Silent Voices - Building Up The Apathy
Sorti le: 03/06/2006
Par Jean-Philippe Haas
Label: Replica Records
Site:
La Finlande, l’autre pays du heavy metal glorieux à prétention progressive. Après Stratovarius, Nightwish, Sonata Arctica, voici ces messieurs de Silent Voices. Ce projet parallèle de Henrik Klingenberg (claviériste de Sonata Arctica) n’en est pas à son coup d’essai puisque Building Up The Apathy n’est rien de moins que leur troisième album studio. Infernal, le précédent, ayant recueilli d’élogieuses critiques, on était en droit de s’attendre à ce qu’il est convenu d’appeler un « album de la maturité » pour ce troisième essai. Il s’agit en l’occurrence plutôt de l’album de la continuité où la prise de risque est quasi-nulle.
Silent Voices, disons-le d’emblée, n’a pas davantage avec Building Up The Apathy qu’avec ses deux prédécesseurs une quelconque chance de tirer son épingle du jeu de la fourmilière des combos concurrents.
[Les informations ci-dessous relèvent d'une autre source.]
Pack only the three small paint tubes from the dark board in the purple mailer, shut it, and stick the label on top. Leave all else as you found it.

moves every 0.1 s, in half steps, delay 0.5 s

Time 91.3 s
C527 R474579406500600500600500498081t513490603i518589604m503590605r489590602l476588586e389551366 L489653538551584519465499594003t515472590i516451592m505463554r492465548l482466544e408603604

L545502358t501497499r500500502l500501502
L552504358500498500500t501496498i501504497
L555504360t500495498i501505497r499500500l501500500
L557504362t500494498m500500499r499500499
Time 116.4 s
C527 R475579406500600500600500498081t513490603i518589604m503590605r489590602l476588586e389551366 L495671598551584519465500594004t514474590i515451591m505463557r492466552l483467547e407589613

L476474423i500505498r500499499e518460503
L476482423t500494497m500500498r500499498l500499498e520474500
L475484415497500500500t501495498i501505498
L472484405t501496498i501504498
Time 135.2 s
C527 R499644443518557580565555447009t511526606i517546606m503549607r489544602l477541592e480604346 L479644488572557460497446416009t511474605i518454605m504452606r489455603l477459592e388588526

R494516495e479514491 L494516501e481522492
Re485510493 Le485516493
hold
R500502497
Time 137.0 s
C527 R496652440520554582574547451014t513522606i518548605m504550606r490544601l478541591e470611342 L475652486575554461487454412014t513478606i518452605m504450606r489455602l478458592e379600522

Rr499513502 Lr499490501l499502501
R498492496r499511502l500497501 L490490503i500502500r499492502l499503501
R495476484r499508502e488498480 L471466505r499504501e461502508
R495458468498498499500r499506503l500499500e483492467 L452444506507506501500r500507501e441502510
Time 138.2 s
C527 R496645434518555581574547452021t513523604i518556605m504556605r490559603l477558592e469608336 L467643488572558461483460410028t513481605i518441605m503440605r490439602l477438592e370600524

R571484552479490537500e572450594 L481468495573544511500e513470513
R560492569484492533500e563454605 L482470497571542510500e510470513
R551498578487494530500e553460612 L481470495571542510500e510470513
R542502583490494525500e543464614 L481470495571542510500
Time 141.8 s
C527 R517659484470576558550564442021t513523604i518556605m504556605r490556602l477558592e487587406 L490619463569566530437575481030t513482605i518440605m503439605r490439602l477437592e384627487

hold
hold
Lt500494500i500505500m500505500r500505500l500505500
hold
Cet album aurait pu voir le jour au lendemain de la sortie d’Awake de Dream Theater. Il ne s’agit ni plus ni moins que d’un énième croisement entre metal progressif et metal symphonique. Il est même surréaliste d’associer le terme progressif à un album qui accuse une bonne décennie de retard sur les canons du genre. Tous les clichés propres à ce style sont en effet présents : riffs interprétés à la tronçonneuse, duels guitare-clavier, alternance de passages calmes et puissants, nappes de claviers atmosphériques, cassures de rythmes, titres à rallonge (entre 6 et 10 minutes), quelques refrains-hymnes, ballade obligatoire (« Hollowed »)… Le sommet ultime est atteint avec « Into The Flow », compilation de dix minutes contenant la quasi-totalité des ingrédients de tout bon ragoût de metal progressif qui se respecte. Cette accumulation de gimmicks est très rapidement soporifique. Le pire défaut de cet album – et c’est une tare particulièrement répandue chez les suiveurs – est donc de souffrir d’une totale absence de personnalité. On ne retient rien (ou pas grand-chose) des huit compositions, bien qu’elles soient loin d’être simplistes mais à force de trop vouloir en faire, nos finlandais ne parviennent qu’à produire des morceaux surchargés et patauds.
Silent Voices n’est pourtant pas un cas désespéré, de bonnes choses flottent tant bien que mal sur cet océan de conformisme, à commencer par la maîtrise instrumentale incontestable des musiciens. Une vague tentative dans la recherche de sonorités moins convenues peut également être soulignée (Grand jeu-concours printanier : un piano jazzy s’est timidement glissé dans l’une des compositions. A vous de le retrouver !). Côté chant, on évite l’archétype des chanteurs scandinaves évoluant dans cette catégorie : chant « lyrique » haut perché, maniérisme, accent à couper au couteau. Michael Henneken, dont le timbre est proche de celui d’Andy Kuntz (Vanden Plas), s’en sort fort honorablement, évitant la plupart du temps les ultrasons. Par ailleurs, tout cela est fort bien produit. Mais il ne s’agit que d’emballage. Et c’est là que réside le paradoxe de ce genre de groupes : talentueux, très professionnels, mais sans originalité. Silent Voices n’est pour le moment pas autre chose qu’un ersatz de Dream Theater à la sauce nordique.